A solid‐state <sup>23</sup>Na NMR study of monovalent cation binding to double‐stranded DNA at low relative humidity
Bibliographic record
Abstract
We report a solid-state (23)Na NMR study of monovalent cation (Li(+), Na(+), K(+), Rb(+), Cs(+) and NH(4) (+)) binding to double-stranded calf thymus DNA (CT DNA) at low relative humidity, ca 0-10%. Results from (23)Na--(31)P rotational echo double resonance (REDOR) NMR experiments firmly establish that, at low relative humidity, monovalent cations are directly bound to the phosphate group of CT DNA and are partially dehydrated. On the basis of solid-state (23)Na NMR titration experiments, we obtain quantitative thermodynamic parameters concerning the cation-binding affinity for the phosphate group of CT DNA. The free energy difference (DeltaG degrees ) between M(+) and Na(+) ions is as follows: Li(+) (-1.0 kcal mol(-1)), K(+) (7.2 kcal mol(-1)), NH(4) (+) (1.0 kcal mol(-1)), Rb(+) (4.5 kcal mol(-1)) and Cs(+) (1.5 kcal mol(-1)).

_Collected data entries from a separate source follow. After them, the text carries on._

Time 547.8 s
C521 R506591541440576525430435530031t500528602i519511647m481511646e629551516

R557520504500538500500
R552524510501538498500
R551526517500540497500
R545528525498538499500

These results suggest that, at low relative humidity, the binding affinity of monovalent cations for the phosphate group of CT DNA follows the order: Li(+) > Na(+) > NH(4) (+) > Cs(+) > Rb(+) > K(+). This sequence is drastically different from that observed for CT DNA in solution. This discrepancy is attributed to the different modes of cation binding in dry and wet states of DNA. In the wet state of DNA, cations are fully hydrated. Our results suggest that the free energy balance between direct cation-phosphate contact and dehydration interactions is important. The reported experimental results on relative ion-binding affinity for the DNA backbone may be used for testing theoretical treatment of cation-phosphate interactions in DNA.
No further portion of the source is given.